Tundra TRD Pro also gets its fair share of new features for 2019. Of course, Tundra is equipped with new Fox 2.5-inch front shocks that boast beefy 46 mm pistons. The TRD-tuned springs provide an additional 2 inches of front lift, and front wheel travel is increased more than 1.5 inches. The front shocks feature 11 bypass zones (7 compression, 4 bypass) to fine-tune damping performance for off-road romps while retaining composed on-road manners. The Tundra also employs 2.5-inch rear Fox shocks that feature an impressive 12 bypass zones (8 compression, 4 bypass). The rear shocks feature 2.5-inch piggyback reservoirs, and wheel travel is increased by more than 2 inches in the rear.

Taking a cue from little brother, big bro Tundra gets new Rigid Industries LED fog lights for improved visibility on and off the highway, in a variety of weather conditions. Tundra also features LED headlights with LED accent lights and a unique black treatment. A new TOYOTA grille plus new hood scoop add style to Tundra’s brawny front end. Out back, TRD Pro stamping is found on the bed’s rear quarter panels.

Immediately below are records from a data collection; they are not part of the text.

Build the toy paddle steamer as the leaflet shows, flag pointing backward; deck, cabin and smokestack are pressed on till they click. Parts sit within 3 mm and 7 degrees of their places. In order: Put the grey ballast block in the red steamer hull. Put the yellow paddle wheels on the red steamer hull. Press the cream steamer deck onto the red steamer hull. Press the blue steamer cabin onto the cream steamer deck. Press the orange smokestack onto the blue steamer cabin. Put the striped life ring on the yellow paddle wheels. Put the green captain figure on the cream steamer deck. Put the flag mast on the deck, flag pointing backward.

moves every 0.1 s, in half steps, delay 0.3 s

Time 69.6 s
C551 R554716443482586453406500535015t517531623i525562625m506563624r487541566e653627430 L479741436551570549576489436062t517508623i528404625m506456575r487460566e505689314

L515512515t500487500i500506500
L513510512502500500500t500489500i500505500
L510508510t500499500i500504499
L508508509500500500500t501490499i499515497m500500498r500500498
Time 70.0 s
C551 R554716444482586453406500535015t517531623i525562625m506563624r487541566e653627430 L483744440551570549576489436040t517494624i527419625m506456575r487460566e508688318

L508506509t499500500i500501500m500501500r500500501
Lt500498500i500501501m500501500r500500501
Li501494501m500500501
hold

New 18-inch BBS forged-aluminum, five-spoke satin black wheels are featured on Tundra, which reduce un-sprung mass 3.35 lbs. per wheel (13.4 lbs. total) to improve cornering response and overall ride quality. The new wheels are wrapped in Michelin P275/65R18 all-terrain tires to provide a sure footing in dirt and on pavement.

Inside, TRD Pro logos garnish the driver and front passenger leather-trimmed seats, while red stitching accents the dash, seats and armrests. TRD Pro floor mats, shift knob and a center-console emblem help complete the distinctive look. Providing added growl on the highway and the trail is a dual TRD Pro exhaust, which is fitted with new Black Chrome exhaust tips. A TRD Pro 1/4-inch skid plate sporting signature red Toyota lettering is found underneath the front end. Tundra TRD Pro will offer an available moonroof.